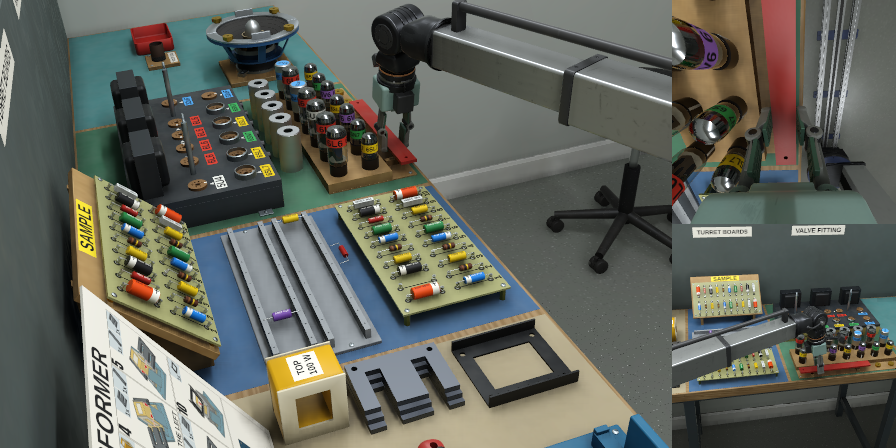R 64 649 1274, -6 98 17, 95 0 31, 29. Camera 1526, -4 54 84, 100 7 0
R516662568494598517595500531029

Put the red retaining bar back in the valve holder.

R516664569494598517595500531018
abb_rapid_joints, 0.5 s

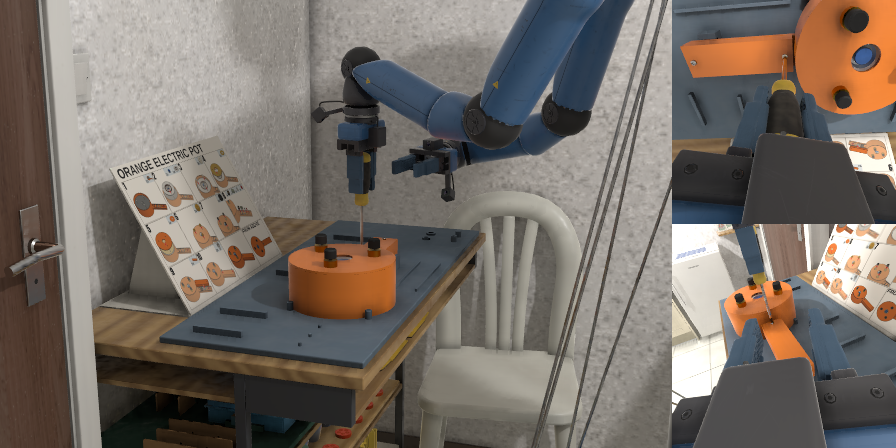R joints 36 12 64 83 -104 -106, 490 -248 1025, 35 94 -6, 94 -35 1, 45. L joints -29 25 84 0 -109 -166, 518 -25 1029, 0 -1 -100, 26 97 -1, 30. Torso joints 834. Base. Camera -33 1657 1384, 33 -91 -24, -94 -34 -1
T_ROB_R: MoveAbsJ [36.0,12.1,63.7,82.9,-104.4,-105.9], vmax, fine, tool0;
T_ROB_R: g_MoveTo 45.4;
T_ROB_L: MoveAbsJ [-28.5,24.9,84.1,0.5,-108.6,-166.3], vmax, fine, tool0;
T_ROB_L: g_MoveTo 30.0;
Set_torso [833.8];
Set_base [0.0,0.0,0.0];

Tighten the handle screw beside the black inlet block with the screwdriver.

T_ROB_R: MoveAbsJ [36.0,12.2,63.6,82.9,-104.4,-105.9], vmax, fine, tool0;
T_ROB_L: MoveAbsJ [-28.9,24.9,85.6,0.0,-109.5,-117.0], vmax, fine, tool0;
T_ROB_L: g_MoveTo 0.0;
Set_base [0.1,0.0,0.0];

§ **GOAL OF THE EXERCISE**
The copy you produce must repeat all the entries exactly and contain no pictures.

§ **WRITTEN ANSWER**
R 64 649 1274, -6 98 17, 95 0 31, 29. Camera 1526, -4 54 84, 100 7 0
R516662568494598517595500531029

Put the red retaining bar back in the valve holder.

R516664569494598517595500531018
abb_rapid_joints, 0.5 s

R joints 36 12 64 83 -104 -106, 490 -248 1025, 35 94 -6, 94 -35 1, 45. L joints -29 25 84 0 -109 -166, 518 -25 1029, 0 -1 -100, 26 97 -1, 30. Torso joints 834. Base. Camera -33 1657 1384, 33 -91 -24, -94 -34 -1
T_ROB_R: MoveAbsJ [36.0,12.1,63.7,82.9,-104.4,-105.9], vmax, fine, tool0;
T_ROB_R: g_MoveTo 45.4;
T_ROB_L: MoveAbsJ [-28.5,24.9,84.1,0.5,-108.6,-166.3], vmax, fine, tool0;
T_ROB_L: g_MoveTo 30.0;
Set_torso [833.8];
Set_base [0.0,0.0,0.0];

Tighten the handle screw beside the black inlet block with the screwdriver.

T_ROB_R: MoveAbsJ [36.0,12.2,63.6,82.9,-104.4,-105.9], vmax, fine, tool0;
T_ROB_L: MoveAbsJ [-28.9,24.9,85.6,0.0,-109.5,-117.0], vmax, fine, tool0;
T_ROB_L: g_MoveTo 0.0;
Set_base [0.1,0.0,0.0];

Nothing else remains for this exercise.